For Decades, I Couldn’t Communicate. Then I Found a Way Through Food

My ability to speak disappeared shortly after it arrived. At age three, I was diagnosed with autism. Many years later, my family learned a more specific descriptor for my condition—minimally-speaking autism with apraxia. Apraxia means my neural and motor systems are not well-aligned, so I struggle with fine motor skills and initiating actions. This means I have a brilliant, hopeful mind in a body that won’t listen to me. Many independent activities are a challenge. Speaking is particularly difficult because it requires intricate, coordinated movements of the mouth and vocal cords. For three decades, I was unable to physically express my thoughts and feelings beyond a handful of memorized phrases and uninhibited meltdowns and outbursts of glee. I had a rich universe inside me, but no way to share it.

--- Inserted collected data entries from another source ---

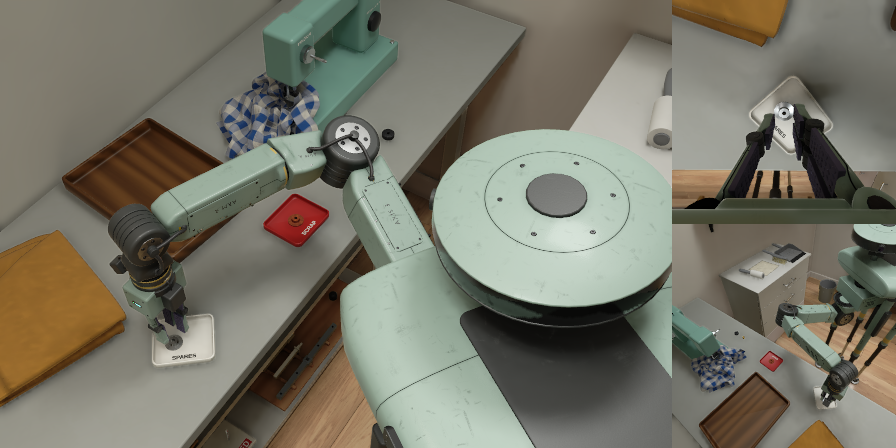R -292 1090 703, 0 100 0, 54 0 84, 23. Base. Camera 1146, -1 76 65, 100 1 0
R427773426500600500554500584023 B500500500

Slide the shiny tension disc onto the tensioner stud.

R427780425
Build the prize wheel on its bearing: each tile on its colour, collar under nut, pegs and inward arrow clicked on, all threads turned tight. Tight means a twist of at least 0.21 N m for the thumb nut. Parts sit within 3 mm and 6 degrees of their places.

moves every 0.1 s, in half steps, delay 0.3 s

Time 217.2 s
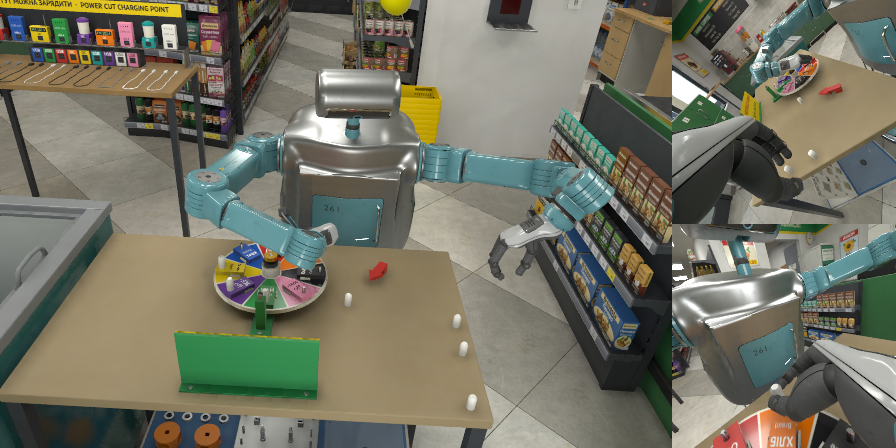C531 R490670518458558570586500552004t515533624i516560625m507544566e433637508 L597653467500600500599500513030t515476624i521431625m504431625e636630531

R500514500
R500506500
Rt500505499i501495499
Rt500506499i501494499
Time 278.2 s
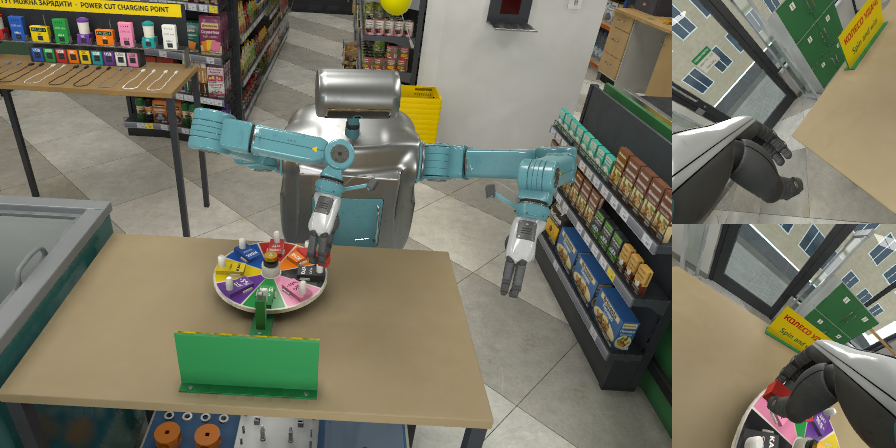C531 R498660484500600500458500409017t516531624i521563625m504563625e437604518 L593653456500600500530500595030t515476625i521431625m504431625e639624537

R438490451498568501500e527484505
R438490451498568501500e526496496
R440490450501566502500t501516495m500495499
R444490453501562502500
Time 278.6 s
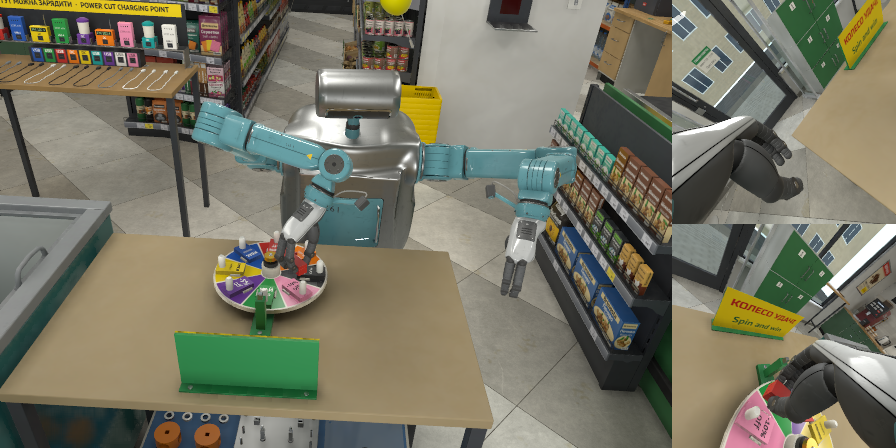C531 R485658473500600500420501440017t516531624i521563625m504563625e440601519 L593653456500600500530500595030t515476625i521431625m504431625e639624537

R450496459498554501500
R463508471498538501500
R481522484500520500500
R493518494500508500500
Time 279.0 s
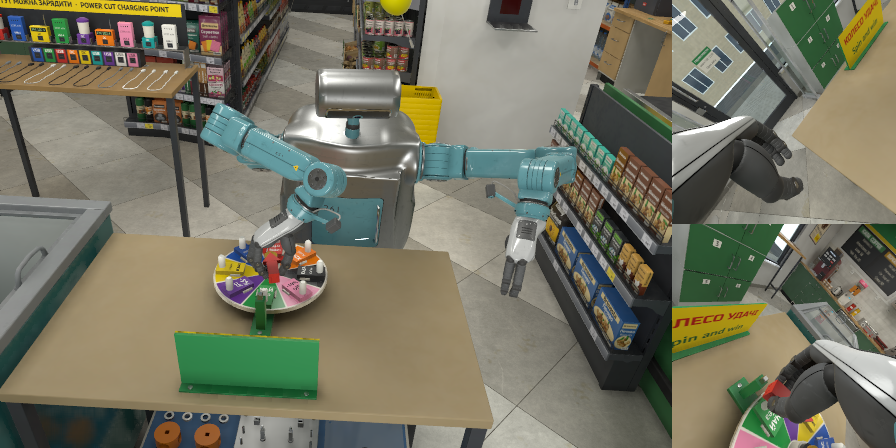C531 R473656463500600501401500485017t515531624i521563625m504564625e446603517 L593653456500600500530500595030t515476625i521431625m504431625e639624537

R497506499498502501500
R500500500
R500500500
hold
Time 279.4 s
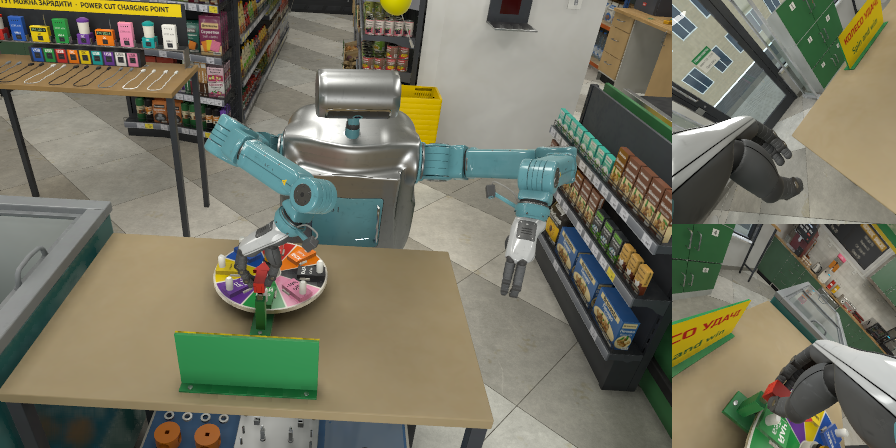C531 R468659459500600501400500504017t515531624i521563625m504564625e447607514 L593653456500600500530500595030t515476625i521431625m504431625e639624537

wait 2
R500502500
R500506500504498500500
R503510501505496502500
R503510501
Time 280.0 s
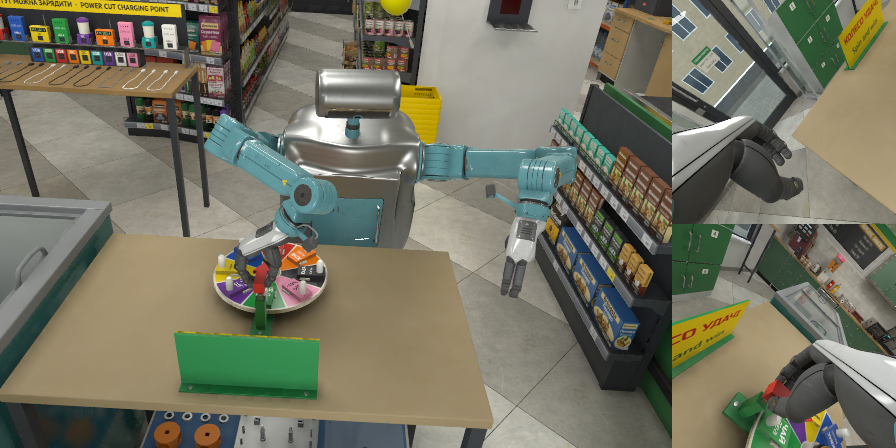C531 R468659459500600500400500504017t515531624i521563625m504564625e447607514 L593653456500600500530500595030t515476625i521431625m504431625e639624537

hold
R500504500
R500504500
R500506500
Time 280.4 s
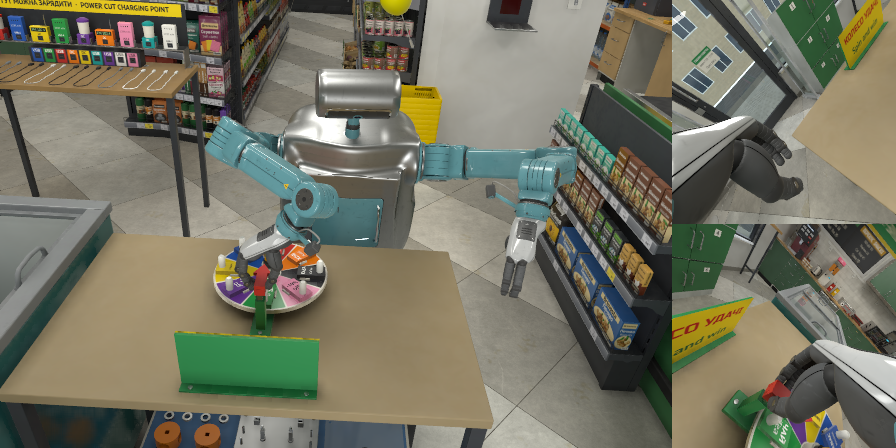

For most of my life, no one suspected the sparkling capacity of my mind. Still, my family surrounded me with warmth and love. It was just the five of us in the U.S.: my parents, my sisters Tara and Eira, and me. We moved from Yokohama, Japan, to San Diego in 1989, seeking treatment for my autism. It wasn’t easy growing up misunderstood. Yet my childhood memories are full of radiance, especially the times I kept my mother company in the kitchen. I followed her to fetch fresh herbs and other gifts from the garden. She taught me to stir, pour, and slice. Though there were physical limitations to what I could do on my own, over the years, I mastered some basic tasks, like making a simple salad. And all through my quiet, limited participation, I was absorbing every detail—a kaleidoscopic array of ingredients and techniques that embodied my gastronomic world.

In my teens, I discovered I could explore this realm through food magazines. I was drawn to the rich and alluring pages of Bon Appétit and Food & Wine, the way other boys flocked to gaming or sports (or more racy) publications. My family assumed I was just feasting my eyes on the vibrant visuals. They didn’t realize I was studying these titles out of genuine culinary appreciation.

These magazines offered refuge from the reality of my daily struggles. In the “real” world, I’ve been ignored, mocked, or excluded from activities and opportunities I so desperately wanted to experience. I longed for a meaningful education, and friendships outside of my family, and the chance to make a difference in the world, but I had no way to make these wishes known, let alone the means to achieve them. I could, however, temporarily forget that sadness by disappearing into the pages of food magazines, filled with photos of glistening, golden roast chicken, perfectly chargrilled veggies, or sumptuously whipped buttercream piped atop fluffy cakes.

These magazines suggested more than primal nourishment. They represented spaces of community and joy, where I could belong. I fantasized about building my own community, and how we could enjoy my creations together. When we gathered, they’d be able to see through my cooking how much they meant to me.

I feel love so intensely, and it ached beyond measure that I couldn’t express myself in the way others do more freely. By the time I turned 20, I resigned myself to a stark reality: My desire to cook such feasts would have to stay trapped inside me, along with my words, and other far-off dreams.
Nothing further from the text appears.